Megakaryocytes (MKs), known for their role in platelet production, have emerged as critical players in immune responses, showcasing versatility in both physiological and pathological contexts. Recent advances in technology have unveiled the diverse immune functions of MKs, which express immune sensors and participate in immune activities, thus expanding their traditional role beyond hemostasis and coagulation. This comprehensive review delves into the multifaceted immune roles of MKs, highlighting their distinct immunological roles under inflammatory conditions and their interactions with the immune system.
MKs exhibit cellular diversity, with subpopulations such as platelet-generating MKs, HSC niche MKs, and immune MKs, each with unique functional attributes. HSC niche MKs modulate HSC quiescence and proliferation, while immune MKs engage in immune responses. The review emphasizes the expression of immune receptors by MKs, such as toll-like receptors (TLRs), Fc gamma receptors (FcγRs), and CD40L, which enable them to detect pathogens and participate in innate and adaptive immunity. MKs also phagocytose fungi and bacteria, and can present antigens, suggesting their active role in immune surveillance.
Communication between MKs and other immune cells is a key aspect of their immune function. MKs secrete cytokines that influence B cell and plasma cell development, and they release microparticles that transport bioactive molecules, contributing to inflammation. The tissue-specific localization of MKs, such as in the lungs and spleen, shapes their immunological roles, with extramedullary MKs playing a role in immune surveillance and response.
In the context of inflammation, MKs serve as antiviral defenders and inflammation facilitators. They secrete interferons and upregulate IFN-induced transmembrane protein 3 (IFITM3), restricting viral entry and replication. However, an increased number of MKs correlates with disease severity in conditions like COVID-19, where they are associated with elevated cytokines and multiorgan injury.
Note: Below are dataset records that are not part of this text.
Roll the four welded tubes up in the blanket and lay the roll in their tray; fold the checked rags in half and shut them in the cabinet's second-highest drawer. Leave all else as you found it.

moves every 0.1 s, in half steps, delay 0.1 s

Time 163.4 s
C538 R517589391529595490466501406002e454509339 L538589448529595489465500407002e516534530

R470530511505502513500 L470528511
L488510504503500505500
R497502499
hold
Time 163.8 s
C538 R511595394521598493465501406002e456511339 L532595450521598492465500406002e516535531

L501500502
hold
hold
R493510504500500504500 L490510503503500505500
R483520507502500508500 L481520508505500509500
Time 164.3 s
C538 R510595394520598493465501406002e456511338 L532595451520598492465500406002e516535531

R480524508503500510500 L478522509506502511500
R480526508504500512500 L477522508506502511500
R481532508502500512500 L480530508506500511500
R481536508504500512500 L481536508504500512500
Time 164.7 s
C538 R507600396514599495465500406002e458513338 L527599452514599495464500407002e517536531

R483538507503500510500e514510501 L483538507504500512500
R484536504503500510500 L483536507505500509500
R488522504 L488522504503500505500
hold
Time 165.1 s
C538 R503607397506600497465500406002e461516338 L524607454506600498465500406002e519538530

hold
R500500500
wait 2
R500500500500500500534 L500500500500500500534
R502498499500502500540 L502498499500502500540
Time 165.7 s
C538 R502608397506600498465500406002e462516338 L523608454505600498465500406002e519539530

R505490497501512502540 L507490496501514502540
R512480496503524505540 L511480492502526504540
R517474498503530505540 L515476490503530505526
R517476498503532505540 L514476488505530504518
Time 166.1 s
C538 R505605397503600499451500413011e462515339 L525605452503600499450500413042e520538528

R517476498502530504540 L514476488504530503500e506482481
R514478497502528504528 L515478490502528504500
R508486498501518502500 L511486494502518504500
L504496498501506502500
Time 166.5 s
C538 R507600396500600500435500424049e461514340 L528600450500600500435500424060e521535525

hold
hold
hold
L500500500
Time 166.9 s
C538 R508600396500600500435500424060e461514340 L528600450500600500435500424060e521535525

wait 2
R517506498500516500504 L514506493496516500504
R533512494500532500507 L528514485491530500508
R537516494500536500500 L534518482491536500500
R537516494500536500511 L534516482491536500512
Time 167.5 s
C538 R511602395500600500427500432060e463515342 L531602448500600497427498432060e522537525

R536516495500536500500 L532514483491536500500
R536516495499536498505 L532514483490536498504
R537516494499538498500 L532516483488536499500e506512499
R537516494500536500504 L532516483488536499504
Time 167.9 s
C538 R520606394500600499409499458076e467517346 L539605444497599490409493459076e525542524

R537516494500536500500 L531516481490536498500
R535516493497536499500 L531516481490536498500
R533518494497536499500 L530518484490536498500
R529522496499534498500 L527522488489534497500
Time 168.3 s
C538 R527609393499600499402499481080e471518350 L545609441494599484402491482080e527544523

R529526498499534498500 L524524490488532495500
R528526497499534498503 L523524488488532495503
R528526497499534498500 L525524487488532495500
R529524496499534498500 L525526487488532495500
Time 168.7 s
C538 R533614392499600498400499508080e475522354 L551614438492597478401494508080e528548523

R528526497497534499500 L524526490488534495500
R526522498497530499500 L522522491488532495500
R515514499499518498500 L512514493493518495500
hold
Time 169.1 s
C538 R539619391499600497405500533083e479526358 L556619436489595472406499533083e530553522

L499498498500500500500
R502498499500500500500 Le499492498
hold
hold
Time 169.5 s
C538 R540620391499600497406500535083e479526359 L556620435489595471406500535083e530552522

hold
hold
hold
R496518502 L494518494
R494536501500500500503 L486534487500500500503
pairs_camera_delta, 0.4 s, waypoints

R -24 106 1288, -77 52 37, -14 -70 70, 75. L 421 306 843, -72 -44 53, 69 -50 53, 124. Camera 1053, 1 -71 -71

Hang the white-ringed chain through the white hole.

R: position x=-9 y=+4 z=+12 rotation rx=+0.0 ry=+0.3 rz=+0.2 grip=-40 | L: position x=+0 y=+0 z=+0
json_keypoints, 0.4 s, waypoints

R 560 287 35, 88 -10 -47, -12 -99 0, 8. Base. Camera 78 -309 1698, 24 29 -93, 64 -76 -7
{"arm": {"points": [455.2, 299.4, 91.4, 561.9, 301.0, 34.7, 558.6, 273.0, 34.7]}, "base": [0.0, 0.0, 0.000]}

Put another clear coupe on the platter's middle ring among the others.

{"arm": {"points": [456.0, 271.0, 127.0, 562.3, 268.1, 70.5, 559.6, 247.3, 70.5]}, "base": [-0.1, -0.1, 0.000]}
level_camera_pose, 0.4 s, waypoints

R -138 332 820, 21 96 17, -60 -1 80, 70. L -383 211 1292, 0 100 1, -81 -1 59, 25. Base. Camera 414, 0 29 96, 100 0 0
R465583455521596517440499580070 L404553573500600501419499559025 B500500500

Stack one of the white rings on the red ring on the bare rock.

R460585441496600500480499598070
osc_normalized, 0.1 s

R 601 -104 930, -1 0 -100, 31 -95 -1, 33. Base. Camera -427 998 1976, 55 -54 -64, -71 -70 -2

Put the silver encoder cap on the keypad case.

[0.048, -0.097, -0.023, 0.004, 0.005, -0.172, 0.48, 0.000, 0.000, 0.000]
The dual role of MKs in viral infections underscores the balance between protective and pathogenic immune responses.
MKs also combat bacterial infections, with their numbers increasing in circulation during sepsis. They engage with bacteria both indirectly, through the release of pro-inflammatory platelets, and directly, through phagocytosis and the release of chromatin webs. The heterogeneity of MKs is further highlighted by the identification of an "immune MK" subpopulation, characterized by unique surface markers and gene expression profiles. This subpopulation is conserved across species, developmental stages, and tissues, and is involved in pathogen recognition, phagocytosis, and antigen presentation.
The review concludes by outlining future directions for "immune MK" research, including the exploration of the immune properties of platelets in relation to MK heterogeneity and the developmental origins of "immune MKs." The potential for "immune MKs" to influence disease outcomes and their interaction with other immune cells under various conditions is a promising area for future investigation. This review provides a thorough overview of the immunological face of megakaryocytes, emphasizing their complex and evolving role in immune responses and disease pathogenesis.